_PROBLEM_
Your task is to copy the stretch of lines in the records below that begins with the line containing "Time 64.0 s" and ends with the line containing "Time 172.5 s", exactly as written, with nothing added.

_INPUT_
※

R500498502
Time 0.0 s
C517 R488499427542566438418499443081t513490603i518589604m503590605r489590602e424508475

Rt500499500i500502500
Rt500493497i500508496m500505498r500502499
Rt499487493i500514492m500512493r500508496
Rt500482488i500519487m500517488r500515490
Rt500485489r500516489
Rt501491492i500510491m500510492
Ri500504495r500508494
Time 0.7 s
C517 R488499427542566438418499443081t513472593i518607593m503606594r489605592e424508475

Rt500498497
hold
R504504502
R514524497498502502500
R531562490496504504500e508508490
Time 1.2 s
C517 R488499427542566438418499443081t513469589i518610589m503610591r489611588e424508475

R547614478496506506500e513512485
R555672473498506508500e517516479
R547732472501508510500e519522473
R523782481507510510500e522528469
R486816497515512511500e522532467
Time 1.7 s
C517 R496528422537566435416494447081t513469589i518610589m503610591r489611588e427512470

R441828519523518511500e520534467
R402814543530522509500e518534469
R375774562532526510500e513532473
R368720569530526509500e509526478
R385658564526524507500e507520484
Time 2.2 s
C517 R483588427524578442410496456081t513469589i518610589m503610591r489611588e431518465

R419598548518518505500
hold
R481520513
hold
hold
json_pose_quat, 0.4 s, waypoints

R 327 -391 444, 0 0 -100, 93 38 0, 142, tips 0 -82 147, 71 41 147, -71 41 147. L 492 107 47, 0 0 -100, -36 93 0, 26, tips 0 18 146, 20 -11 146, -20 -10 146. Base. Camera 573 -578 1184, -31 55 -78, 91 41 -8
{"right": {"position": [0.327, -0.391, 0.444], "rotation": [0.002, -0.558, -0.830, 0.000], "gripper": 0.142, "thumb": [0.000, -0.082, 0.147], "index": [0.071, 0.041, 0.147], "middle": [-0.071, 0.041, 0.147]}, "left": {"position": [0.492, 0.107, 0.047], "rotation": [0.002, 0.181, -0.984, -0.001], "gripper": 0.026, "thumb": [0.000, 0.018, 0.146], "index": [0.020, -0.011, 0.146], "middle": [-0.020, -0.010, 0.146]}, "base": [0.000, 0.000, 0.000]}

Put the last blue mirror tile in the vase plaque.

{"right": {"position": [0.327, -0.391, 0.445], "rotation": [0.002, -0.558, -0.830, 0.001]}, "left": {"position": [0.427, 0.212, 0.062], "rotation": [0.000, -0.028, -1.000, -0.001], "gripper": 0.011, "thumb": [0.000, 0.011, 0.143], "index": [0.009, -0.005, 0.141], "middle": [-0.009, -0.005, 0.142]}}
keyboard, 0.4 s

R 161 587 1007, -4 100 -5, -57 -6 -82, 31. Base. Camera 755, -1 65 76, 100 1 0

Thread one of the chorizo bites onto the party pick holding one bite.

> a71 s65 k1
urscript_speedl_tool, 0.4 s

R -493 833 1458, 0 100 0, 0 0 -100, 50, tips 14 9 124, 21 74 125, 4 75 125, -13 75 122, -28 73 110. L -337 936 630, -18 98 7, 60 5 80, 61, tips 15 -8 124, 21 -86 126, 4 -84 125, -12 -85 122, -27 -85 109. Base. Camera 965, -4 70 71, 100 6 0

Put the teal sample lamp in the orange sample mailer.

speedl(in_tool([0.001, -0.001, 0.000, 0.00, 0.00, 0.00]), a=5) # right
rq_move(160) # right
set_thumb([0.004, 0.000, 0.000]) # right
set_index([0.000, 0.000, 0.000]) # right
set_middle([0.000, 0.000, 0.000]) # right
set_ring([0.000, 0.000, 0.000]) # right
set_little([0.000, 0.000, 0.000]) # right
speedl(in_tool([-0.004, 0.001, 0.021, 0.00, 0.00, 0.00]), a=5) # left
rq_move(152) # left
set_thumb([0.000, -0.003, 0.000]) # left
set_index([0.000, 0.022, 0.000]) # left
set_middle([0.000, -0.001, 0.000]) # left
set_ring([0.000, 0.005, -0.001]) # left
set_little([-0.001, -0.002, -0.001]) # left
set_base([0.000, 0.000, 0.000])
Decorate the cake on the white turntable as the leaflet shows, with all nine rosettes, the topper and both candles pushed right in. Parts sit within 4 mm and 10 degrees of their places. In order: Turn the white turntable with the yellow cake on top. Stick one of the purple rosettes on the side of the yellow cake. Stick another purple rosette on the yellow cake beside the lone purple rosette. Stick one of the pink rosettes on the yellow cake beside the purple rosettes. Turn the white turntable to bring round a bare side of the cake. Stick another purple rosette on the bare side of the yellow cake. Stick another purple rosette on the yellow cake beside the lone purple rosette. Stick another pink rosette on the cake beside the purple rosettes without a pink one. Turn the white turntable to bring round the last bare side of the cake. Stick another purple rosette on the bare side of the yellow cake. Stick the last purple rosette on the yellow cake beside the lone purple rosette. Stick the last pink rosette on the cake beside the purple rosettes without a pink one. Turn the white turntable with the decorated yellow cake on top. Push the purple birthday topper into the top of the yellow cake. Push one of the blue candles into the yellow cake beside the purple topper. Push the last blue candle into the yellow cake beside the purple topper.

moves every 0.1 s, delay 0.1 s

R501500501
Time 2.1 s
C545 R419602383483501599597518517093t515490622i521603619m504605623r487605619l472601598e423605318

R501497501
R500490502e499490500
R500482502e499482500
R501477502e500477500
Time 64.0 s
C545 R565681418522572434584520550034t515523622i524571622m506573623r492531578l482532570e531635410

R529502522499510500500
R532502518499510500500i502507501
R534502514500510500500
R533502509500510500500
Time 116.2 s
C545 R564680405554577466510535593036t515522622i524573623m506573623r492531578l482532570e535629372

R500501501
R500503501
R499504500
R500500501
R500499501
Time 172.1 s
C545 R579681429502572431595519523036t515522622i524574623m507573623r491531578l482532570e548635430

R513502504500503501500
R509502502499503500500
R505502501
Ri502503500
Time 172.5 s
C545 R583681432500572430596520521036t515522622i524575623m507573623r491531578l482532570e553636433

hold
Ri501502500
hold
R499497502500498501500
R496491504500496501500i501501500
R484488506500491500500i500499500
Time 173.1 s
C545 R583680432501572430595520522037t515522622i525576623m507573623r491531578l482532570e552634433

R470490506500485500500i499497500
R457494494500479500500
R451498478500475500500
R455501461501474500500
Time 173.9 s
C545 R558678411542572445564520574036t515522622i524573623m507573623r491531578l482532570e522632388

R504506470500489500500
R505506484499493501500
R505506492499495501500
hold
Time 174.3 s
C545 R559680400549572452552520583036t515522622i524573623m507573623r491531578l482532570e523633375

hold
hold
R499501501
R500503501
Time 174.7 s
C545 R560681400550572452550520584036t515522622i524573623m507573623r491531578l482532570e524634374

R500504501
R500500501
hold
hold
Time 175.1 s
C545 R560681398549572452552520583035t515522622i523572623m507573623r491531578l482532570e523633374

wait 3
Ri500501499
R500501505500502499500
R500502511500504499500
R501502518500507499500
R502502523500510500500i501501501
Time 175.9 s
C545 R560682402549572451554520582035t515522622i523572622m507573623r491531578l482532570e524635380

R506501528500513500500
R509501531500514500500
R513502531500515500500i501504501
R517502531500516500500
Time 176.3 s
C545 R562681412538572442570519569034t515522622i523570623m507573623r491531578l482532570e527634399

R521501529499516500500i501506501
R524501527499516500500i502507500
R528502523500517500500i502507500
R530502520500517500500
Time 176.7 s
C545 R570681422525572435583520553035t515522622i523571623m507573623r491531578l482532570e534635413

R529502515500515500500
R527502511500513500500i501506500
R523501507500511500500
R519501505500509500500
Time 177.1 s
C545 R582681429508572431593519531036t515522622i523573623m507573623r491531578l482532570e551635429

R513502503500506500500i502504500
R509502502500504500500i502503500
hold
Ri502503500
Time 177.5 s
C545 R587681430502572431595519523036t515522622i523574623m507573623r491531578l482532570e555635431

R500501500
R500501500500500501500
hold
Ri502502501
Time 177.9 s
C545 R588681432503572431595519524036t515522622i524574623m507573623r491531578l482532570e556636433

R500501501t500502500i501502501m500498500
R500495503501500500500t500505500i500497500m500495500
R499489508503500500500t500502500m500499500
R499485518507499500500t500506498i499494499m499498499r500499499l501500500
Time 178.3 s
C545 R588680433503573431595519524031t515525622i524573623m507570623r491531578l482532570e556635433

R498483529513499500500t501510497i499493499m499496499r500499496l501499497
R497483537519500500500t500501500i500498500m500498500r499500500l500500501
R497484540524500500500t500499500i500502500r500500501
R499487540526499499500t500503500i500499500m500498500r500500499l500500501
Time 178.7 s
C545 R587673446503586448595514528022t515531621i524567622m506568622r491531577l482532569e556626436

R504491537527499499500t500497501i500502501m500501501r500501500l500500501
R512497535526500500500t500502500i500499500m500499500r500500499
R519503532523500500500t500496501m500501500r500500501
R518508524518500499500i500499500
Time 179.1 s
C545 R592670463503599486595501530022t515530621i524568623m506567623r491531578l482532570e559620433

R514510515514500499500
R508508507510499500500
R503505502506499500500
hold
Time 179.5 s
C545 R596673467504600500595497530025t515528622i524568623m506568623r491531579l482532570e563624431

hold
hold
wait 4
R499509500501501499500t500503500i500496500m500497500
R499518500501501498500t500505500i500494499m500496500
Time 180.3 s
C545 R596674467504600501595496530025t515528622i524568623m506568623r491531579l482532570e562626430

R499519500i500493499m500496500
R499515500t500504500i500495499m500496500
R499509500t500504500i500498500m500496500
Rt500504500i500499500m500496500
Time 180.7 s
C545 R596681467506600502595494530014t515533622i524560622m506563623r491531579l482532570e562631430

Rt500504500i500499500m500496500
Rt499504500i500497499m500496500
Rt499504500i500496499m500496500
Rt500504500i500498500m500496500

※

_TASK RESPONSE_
Time 64.0 s
C545 R565681418522572434584520550034t515523622i524571622m506573623r492531578l482532570e531635410

R529502522499510500500
R532502518499510500500i502507501
R534502514500510500500
R533502509500510500500
Time 116.2 s
C545 R564680405554577466510535593036t515522622i524573623m506573623r492531578l482532570e535629372

R500501501
R500503501
R499504500
R500500501
R500499501
Time 172.1 s
C545 R579681429502572431595519523036t515522622i524574623m507573623r491531578l482532570e548635430

R513502504500503501500
R509502502499503500500
R505502501
Ri502503500
Time 172.5 s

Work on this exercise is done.